Effects of high-speed versus traditional resistance training in older adults

Background: The losses of strength, agility, balance and functionality caused by aging are harmful to the elderly population. Resistance training (TR) may be an efficient tool to mitigate such neuromuscular decline and different RT methods can be used. Therefore, it is important to investigate the different responses to different training methods. Hypothesis: Eight weeks of traditional resistance training (TRT) are expected to promote similar results to high-speed training (HST) in physical functional performance (PFP) and quality of life in the elderly. Methods: Participants (n=24) with a mean age of 67.8 ± 6.3 years completed eight weeks of RT. Participants were randomized into HST (n=12) and TRT (n=12). TRT involved training with 10-12 repetitions at controlled velocity until momentary muscle failure; while HST involved performing 6-8 repetitions at 40-60% of 1RM at maximum velocity.
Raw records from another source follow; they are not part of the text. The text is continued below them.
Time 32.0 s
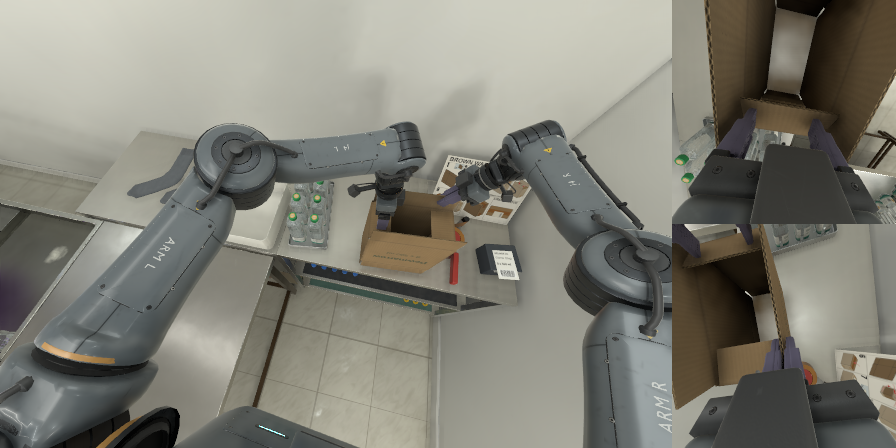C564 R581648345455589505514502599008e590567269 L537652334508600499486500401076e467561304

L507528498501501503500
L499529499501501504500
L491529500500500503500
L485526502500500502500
Pre-and post-training, the participants were tested for: i) maximum strength in the 45º leg press and chest press; ii) PFP in the 30-second chair stand, timed-up-and-go (TUG); and medicine ball throw test; and iii) quality of life. Results: Both groups improved muscle strength in the 45º leg press, with greater increases for TRT (HST: +21% vs. TRT: +49%, p=0.019). There was no change in chest press strength for HST (-0.6%) (p=0.607), but there was a significant increase for the TRT group (+21%, p=0.001). There was a similar improvement (p<0.05) for both groups in TUG (HST: 7%; TRT: 10%), chair stand (HST: 18%; TRT: 21%), and medicine ball throwing performance (HST: 9%; TRT: 9%), with no difference between groups (p=0.081-0.944). Emotional aspect significantly increased by 20% (p=0.042) in HST and 50% (p=0.043) in TRT. Conclusions: Both TRT and HST are able to promote improvements in functional performance in the elderly with greater in strength gains for TRT. Therefore, exercise professionals could choose based on individual characteristics and preferences. Clinical Relevance: The findings provide important insights into how healthcare professionals can prescribe HST and TRT, considering efficiency, safety and individual aspects.